The structure creates a notable loop. Amazon and Nvidia are helping fund OpenAI, while OpenAI is expected to spend heavily on cloud infrastructure and GPUs from companies like Amazon and Nvidia.
Microsoft says its OpenAI partnership remains in place
The shift toward Amazon could have raised questions because AWS is Microsoft’s biggest competitor in cloud computing. OpenAI and Microsoft addressed that directly in a joint statement.
The two companies said the terms of their partnership, which dates back to 2019, will not change in any way. They also said the partnership remains strong and central.
In practical terms, Microsoft’s exclusive license and access to OpenAI’s intellectual property stay in place. The revenue-sharing agreement also continues, and according to the statement, it covers revenue from OpenAI’s partnerships with other cloud providers.

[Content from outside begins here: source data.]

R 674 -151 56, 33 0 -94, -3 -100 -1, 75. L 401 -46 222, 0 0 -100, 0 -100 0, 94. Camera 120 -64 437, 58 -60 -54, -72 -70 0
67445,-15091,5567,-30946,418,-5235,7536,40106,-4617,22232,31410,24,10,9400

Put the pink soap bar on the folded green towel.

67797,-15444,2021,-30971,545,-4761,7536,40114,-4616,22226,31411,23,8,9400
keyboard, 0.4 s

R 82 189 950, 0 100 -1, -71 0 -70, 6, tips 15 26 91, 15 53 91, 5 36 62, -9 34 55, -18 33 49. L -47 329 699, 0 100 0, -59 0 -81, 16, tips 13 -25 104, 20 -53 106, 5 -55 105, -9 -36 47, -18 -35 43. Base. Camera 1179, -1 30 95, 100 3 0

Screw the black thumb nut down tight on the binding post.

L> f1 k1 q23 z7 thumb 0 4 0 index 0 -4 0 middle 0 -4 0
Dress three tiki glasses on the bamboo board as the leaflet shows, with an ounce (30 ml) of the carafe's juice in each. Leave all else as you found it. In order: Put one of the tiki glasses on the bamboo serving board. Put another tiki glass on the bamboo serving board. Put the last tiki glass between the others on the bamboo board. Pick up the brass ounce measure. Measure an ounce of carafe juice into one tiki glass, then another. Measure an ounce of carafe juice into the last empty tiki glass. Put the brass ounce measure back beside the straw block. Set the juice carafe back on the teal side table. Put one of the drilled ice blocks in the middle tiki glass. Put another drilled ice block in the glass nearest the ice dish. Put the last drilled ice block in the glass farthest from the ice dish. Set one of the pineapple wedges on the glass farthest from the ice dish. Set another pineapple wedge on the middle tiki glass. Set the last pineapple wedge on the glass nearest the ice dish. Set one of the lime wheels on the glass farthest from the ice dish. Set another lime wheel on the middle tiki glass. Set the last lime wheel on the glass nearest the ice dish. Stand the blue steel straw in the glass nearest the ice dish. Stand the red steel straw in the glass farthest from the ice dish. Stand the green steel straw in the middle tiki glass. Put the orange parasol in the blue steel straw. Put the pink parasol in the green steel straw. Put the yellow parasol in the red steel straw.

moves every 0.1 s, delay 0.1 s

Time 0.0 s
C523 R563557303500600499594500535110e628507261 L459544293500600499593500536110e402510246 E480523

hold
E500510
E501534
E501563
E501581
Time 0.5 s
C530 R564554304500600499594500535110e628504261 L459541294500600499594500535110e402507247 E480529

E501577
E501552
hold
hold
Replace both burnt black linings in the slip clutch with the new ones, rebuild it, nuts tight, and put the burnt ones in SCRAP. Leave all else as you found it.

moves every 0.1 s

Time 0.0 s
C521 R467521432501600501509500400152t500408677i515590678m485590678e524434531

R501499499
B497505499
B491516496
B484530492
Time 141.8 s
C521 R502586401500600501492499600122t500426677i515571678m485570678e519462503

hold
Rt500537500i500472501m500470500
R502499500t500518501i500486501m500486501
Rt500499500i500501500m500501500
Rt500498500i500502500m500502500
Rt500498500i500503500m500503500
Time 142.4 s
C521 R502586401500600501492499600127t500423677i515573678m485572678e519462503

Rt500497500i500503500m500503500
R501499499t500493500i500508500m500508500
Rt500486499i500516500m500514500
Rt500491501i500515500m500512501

The infrastructure split is the key distinction. Azure remains the exclusive cloud provider for stateless OpenAI APIs. Stateless API calls that result from third-party collaborations, including Amazon-related work, are also hosted on Azure.

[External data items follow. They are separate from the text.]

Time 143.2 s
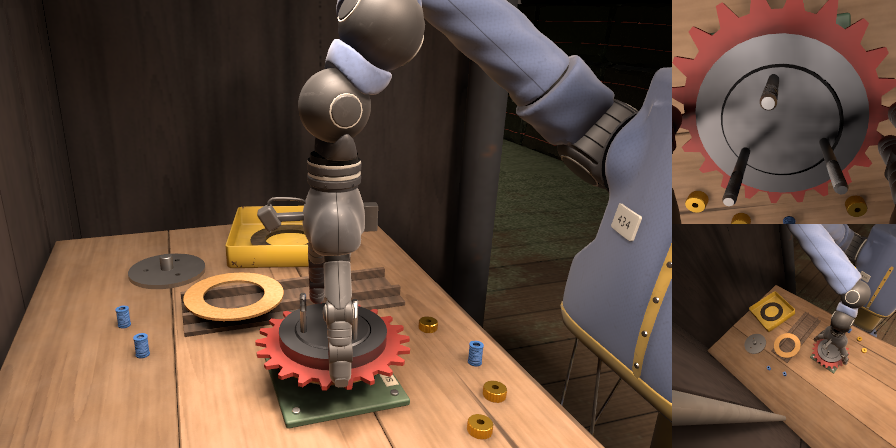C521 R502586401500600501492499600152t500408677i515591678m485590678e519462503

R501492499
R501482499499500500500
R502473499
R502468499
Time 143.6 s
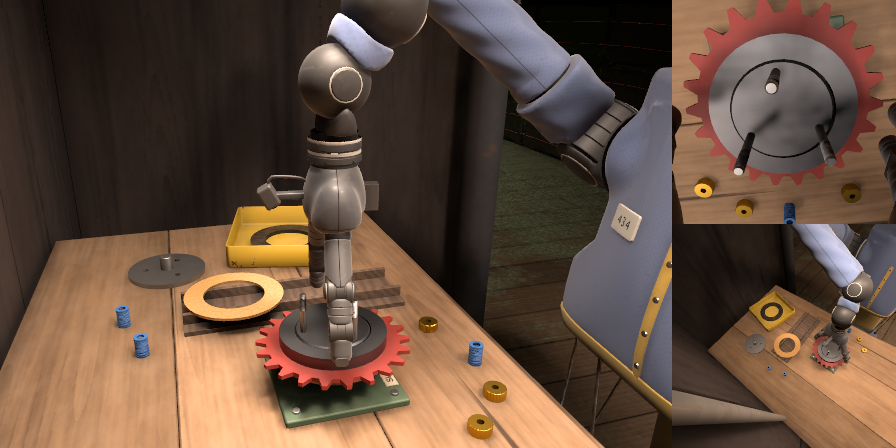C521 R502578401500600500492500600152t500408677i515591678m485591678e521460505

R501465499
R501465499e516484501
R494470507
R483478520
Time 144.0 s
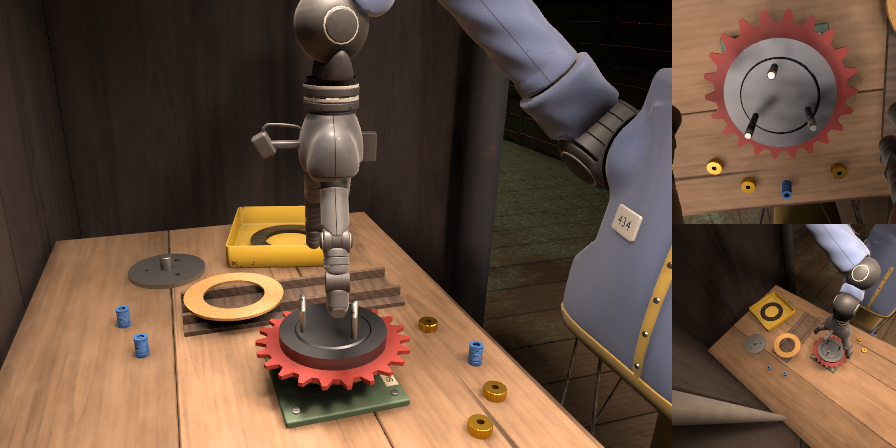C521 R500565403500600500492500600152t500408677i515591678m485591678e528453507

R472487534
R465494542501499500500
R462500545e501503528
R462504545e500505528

For additional compute and large-scale infrastructure, however, OpenAI has flexibility to source capacity elsewhere. The source article gives the Stargate project as an example of that category.
OpenAI’s own products, including Frontier, will continue to run on Azure. The contractual AGI definition and associated processes also remain unchanged.
The cost forecast explains the scale
The financing round lines up closely with OpenAI’s revised cash burn outlook. The company now expects cumulative cash outflows of $665 billion by 2030, an increase of roughly $111 billion over the previous estimate.
The newly announced up to $110 billion round nearly mirrors that added funding gap. That does not mean every dollar has the same destination, but it shows how tightly the new capital raise fits the company’s rising cost expectations.
OpenAI does not expect to become cash-flow positive until 2030. In 2025, inference costs quadrupled, and adjusted gross margin dropped to 33 percent instead of the targeted 46 percent.
Training costs are another major pressure point. They are projected to reach nearly $440 billion by 2030.
Taken together, the numbers describe a company trying to finance an unusually expensive path: larger models, more inference, more training, broader enterprise distribution and more infrastructure. The investors in the round are not only financial backers. They are also central suppliers in the system OpenAI needs to keep expanding.
What changes now
The immediate picture is clear: OpenAI has announced the largest private financing round in history, Amazon becomes a strategic partner, Nvidia and SoftBank take major roles, and Microsoft’s core agreement remains formally intact.
Several details are still conditional. Amazon’s initial commitment is $15 billion, with the remaining $35 billion tied to conditions. The Information also reported a possible additional $10 billion from financial investors by the end of March.
The broader implication is that OpenAI’s next phase is being shaped by both capital and infrastructure. Its financing, cloud partnerships, GPU access, enterprise platform strategy and cost forecasts are now tightly connected parts of the same story.